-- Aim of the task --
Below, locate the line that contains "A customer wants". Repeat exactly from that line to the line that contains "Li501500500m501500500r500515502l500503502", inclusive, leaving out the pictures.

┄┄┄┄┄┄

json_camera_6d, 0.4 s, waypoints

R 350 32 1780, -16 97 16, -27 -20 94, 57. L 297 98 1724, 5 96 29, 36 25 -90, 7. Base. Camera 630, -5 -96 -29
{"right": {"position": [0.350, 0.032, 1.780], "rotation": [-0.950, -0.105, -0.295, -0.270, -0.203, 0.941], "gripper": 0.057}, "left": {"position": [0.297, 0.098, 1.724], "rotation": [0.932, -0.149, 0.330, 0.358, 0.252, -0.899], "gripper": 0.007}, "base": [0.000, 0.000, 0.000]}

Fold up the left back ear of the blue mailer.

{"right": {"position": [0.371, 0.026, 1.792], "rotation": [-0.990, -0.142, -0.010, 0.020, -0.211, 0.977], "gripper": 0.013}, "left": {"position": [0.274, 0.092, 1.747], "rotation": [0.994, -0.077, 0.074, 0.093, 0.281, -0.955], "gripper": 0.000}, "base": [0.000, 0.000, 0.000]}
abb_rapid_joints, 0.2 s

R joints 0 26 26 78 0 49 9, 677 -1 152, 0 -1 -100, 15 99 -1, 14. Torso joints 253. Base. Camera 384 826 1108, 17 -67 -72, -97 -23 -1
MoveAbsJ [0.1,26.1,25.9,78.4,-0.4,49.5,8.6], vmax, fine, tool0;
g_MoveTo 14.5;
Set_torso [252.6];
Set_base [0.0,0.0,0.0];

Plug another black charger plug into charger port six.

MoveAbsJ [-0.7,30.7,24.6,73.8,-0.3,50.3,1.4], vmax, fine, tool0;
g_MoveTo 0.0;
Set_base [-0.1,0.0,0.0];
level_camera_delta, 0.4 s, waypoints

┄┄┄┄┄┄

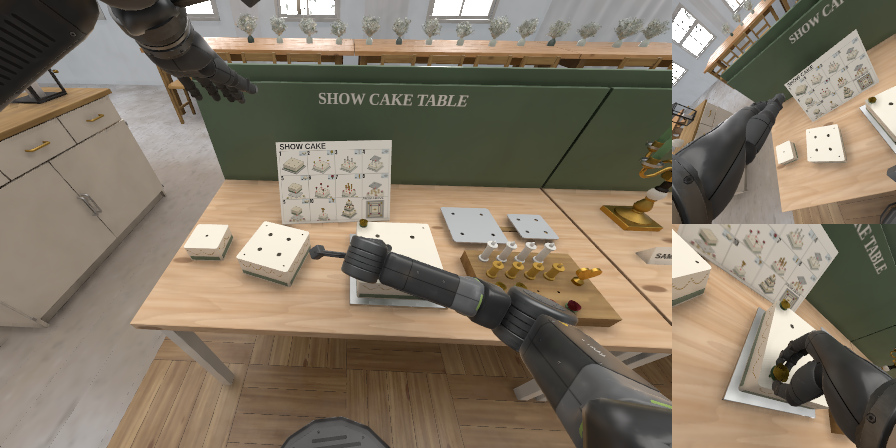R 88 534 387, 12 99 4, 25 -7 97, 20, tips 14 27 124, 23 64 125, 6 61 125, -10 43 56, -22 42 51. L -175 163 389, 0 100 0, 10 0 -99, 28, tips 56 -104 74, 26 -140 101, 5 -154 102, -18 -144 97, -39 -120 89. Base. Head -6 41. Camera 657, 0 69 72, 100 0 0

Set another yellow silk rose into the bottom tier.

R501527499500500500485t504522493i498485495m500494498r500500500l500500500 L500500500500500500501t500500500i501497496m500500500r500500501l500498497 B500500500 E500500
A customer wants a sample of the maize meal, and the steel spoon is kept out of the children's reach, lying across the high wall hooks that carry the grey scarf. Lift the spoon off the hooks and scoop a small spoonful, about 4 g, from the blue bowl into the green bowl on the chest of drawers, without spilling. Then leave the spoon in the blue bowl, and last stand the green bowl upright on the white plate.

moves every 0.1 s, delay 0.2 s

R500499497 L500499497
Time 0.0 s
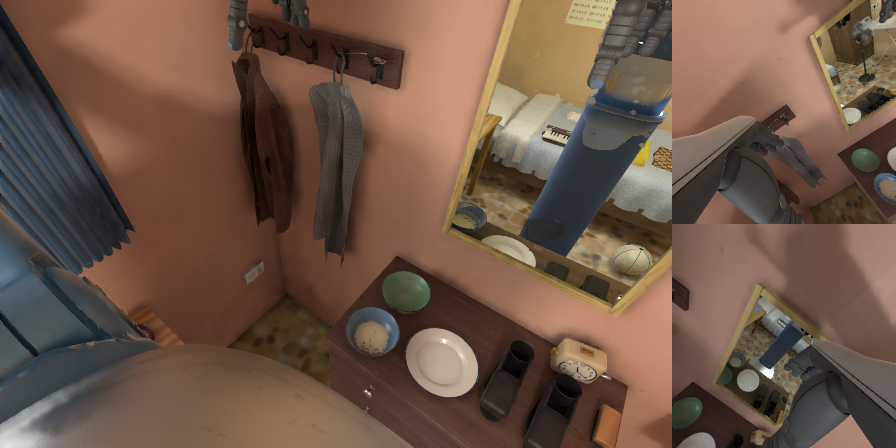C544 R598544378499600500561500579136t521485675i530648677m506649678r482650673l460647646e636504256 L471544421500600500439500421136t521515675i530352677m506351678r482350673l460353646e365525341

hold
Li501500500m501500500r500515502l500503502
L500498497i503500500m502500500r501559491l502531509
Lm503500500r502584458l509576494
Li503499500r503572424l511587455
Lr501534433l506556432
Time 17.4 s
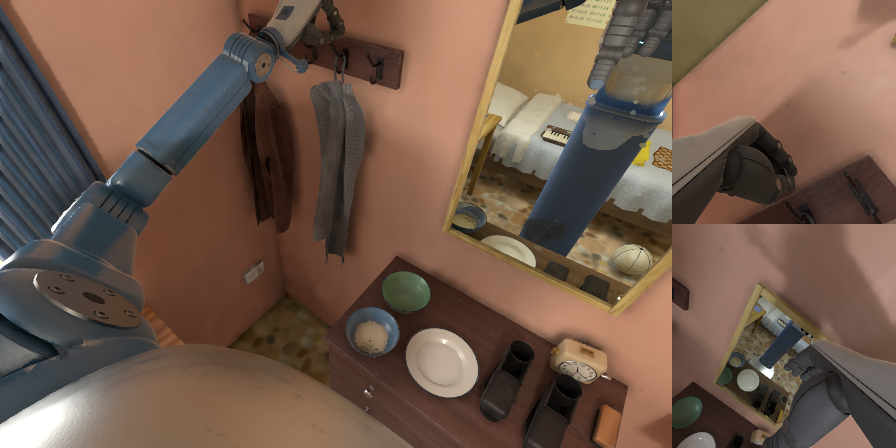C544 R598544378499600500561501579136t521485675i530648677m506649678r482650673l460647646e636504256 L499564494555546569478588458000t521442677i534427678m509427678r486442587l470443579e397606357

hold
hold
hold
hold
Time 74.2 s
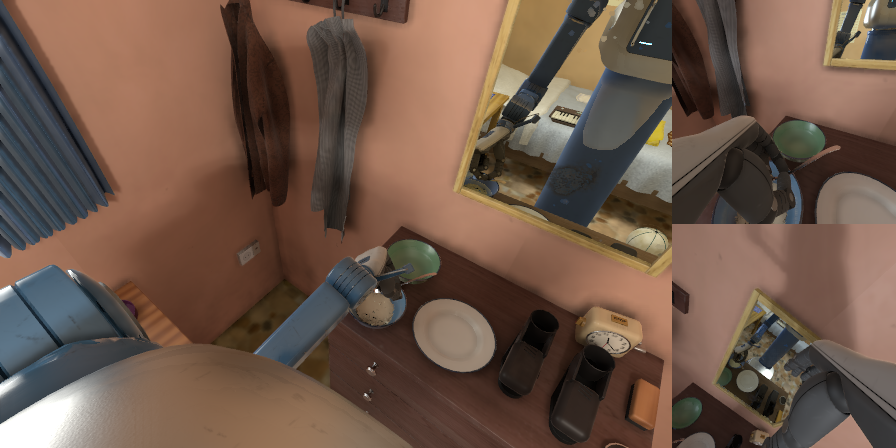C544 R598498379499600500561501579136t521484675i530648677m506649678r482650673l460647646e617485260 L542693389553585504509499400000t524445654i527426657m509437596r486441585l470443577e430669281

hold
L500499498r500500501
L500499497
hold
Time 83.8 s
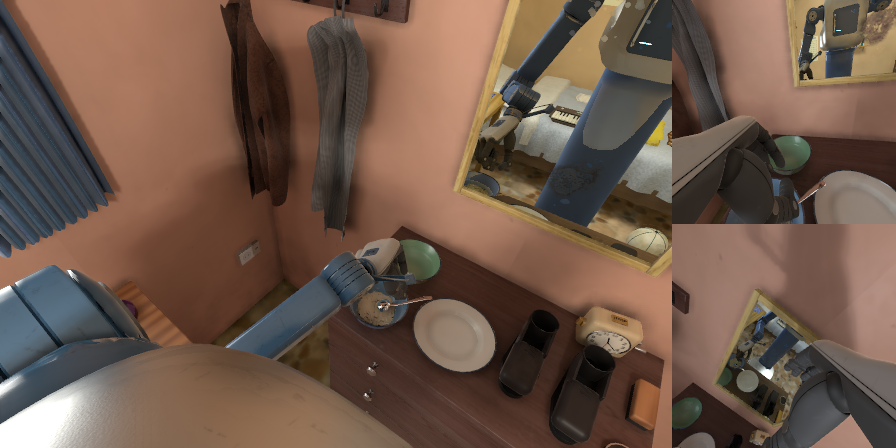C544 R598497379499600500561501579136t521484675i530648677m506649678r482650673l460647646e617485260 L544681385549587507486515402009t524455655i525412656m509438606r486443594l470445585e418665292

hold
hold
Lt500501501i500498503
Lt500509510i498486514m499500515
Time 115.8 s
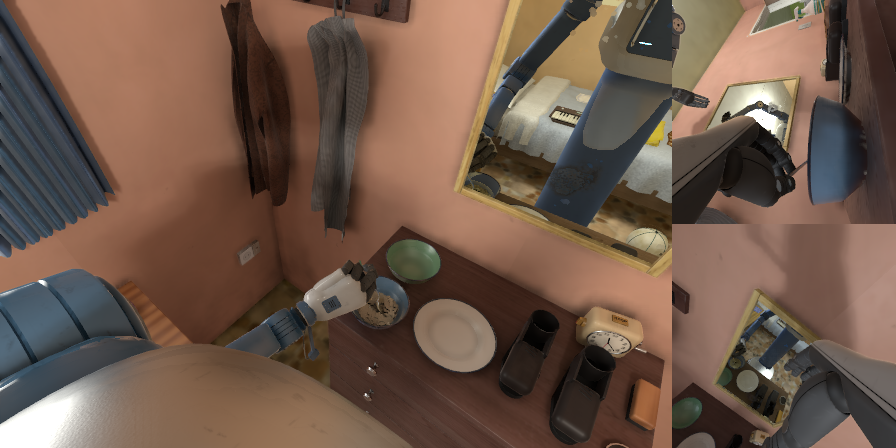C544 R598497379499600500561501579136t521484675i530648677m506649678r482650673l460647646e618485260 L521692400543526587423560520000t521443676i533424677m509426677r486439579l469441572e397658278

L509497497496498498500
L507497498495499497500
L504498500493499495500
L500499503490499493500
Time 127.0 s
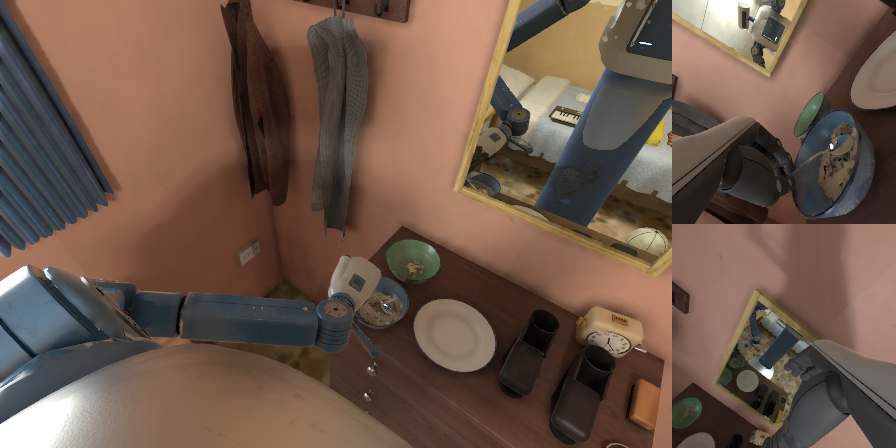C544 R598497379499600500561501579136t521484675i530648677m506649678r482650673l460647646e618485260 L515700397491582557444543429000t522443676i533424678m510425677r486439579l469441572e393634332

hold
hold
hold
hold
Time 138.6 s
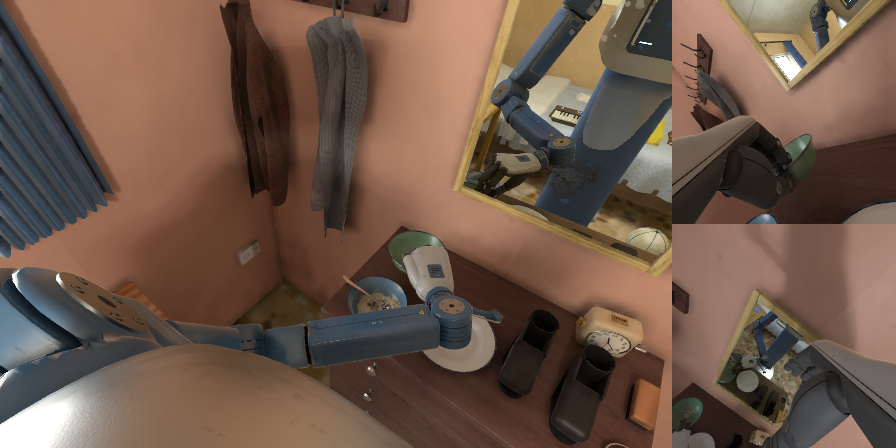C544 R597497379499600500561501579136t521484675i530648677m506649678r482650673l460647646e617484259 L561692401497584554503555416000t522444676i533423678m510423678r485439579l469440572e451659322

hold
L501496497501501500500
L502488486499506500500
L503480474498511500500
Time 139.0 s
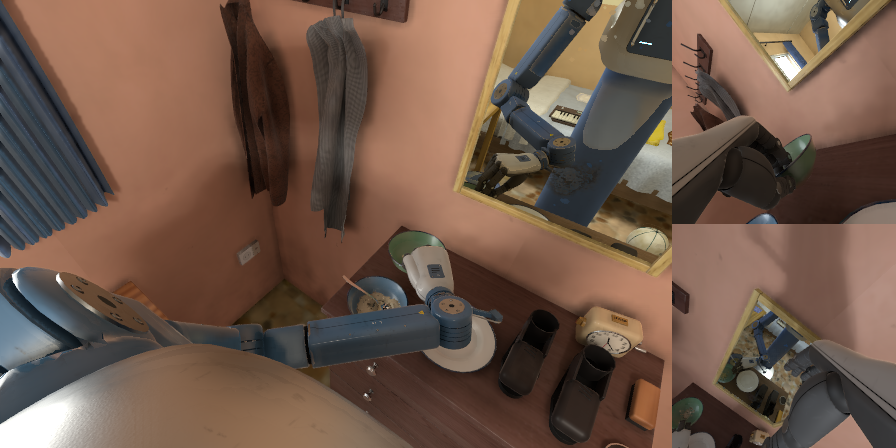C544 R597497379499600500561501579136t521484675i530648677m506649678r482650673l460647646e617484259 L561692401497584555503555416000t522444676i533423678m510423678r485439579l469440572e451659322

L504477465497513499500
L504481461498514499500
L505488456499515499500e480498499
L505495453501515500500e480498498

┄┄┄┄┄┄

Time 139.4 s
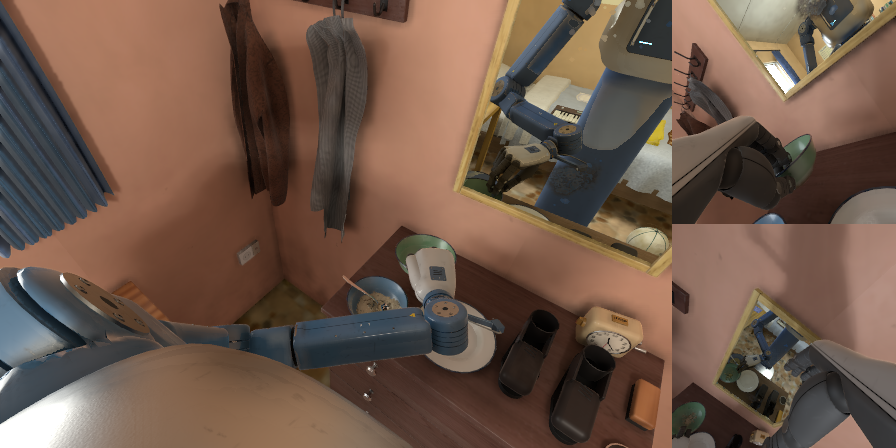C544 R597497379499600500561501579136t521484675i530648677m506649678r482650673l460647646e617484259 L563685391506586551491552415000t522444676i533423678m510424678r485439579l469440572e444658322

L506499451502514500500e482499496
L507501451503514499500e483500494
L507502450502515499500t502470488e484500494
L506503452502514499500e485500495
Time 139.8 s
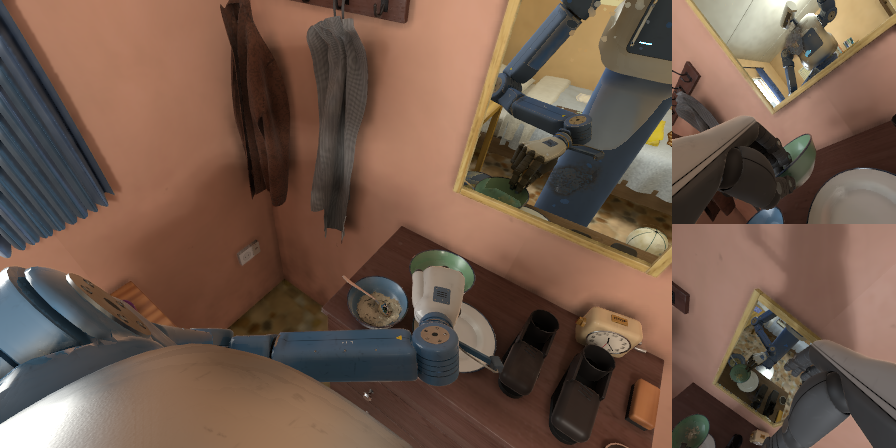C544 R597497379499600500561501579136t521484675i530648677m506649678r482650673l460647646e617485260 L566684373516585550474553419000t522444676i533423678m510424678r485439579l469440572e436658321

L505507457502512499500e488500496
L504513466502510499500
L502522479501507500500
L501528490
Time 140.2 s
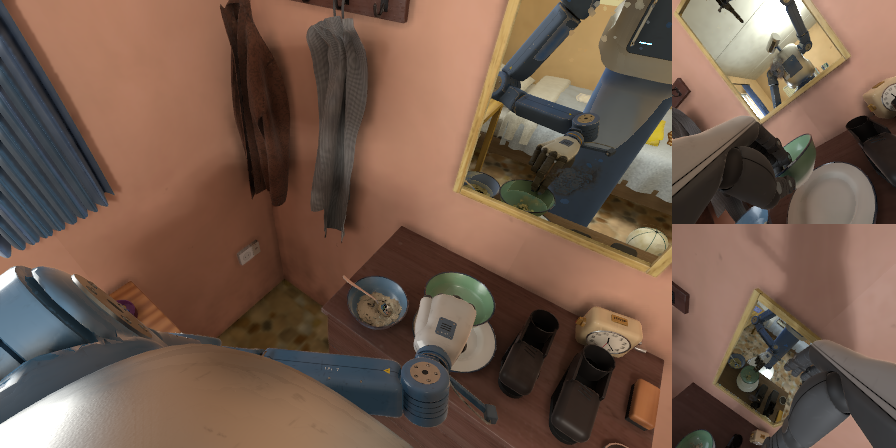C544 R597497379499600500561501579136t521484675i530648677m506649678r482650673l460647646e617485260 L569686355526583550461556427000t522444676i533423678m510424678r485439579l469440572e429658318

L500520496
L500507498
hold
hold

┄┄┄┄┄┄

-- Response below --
A customer wants a sample of the maize meal, and the steel spoon is kept out of the children's reach, lying across the high wall hooks that carry the grey scarf. Lift the spoon off the hooks and scoop a small spoonful, about 4 g, from the blue bowl into the green bowl on the chest of drawers, without spilling. Then leave the spoon in the blue bowl, and last stand the green bowl upright on the white plate.

moves every 0.1 s, delay 0.2 s

R500499497 L500499497
Time 0.0 s
C544 R598544378499600500561500579136t521485675i530648677m506649678r482650673l460647646e636504256 L471544421500600500439500421136t521515675i530352677m506351678r482350673l460353646e365525341

hold
Li501500500m501500500r500515502l500503502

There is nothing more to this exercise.